Thursday 1 March was the coldest spring day on record, averaging –3.8°C. The six days from 26 February to 3 March (highlighted in blue) were the coldest Britain has been since Christmas 2010.
This pushed electricity demand up 10%, as people used more electric heating to keep warm. The evening peak demand on 1 March was the highest in three years, and so was not stretching the system to its limits.
Electricity prices rose to five times the average for the quarter. They peaked at £990 per megawatt hour (MWh) for half an hour, and also fell to –£150 per MWh as the market became volatile.
Coal generation surged for the weeks surrounding the cold spell. Not because more output from conventional plants was needed, but rising gas prices made it more economical to burn than gas. Total generation from fossil fuels remained around 20–25 GW.
Biomass and hydro ran solidly throughout the cold spell. Wind output was particularly high when it was most needed, ranging from 11.8 to 13.8 GW during 1 March. Whilst wind certainly helped, the lights would not have gone off without it, as up to 19 GW of spare gas capacity was available if needed.
Britain’s links to other countries were not so helpful. We exported to France through much of the cold spell. French electricity demand is more impacted by temperature than British, as more French homes use electric heating.
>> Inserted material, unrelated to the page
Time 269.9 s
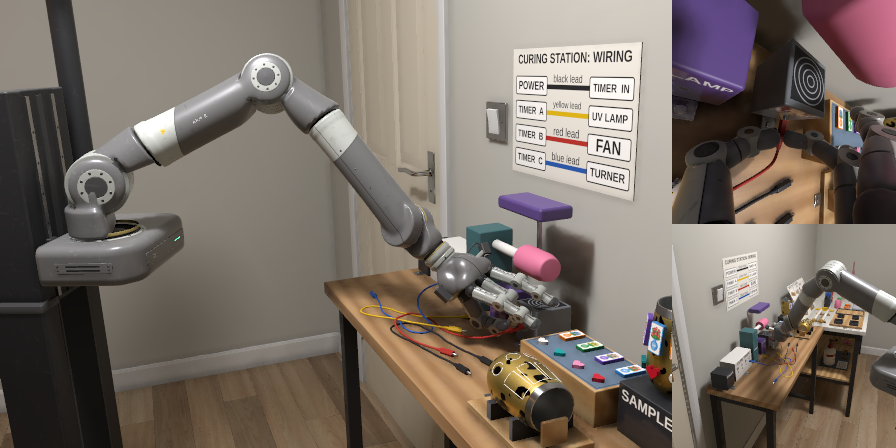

Looking in more detail at the UK’s links to other countries:
- Britain had been largely importing from France all year, but then exported solidly through 27–28 February, when power prices were higher in France.
- Prices remained lower in the Netherlands, so Britain continued importing from them.
- Britain and Ireland traded power back and forth to help balance their systems. On 3 March the East-West link between North Wales and Dublin was taken offline for (unrelated) maintenance.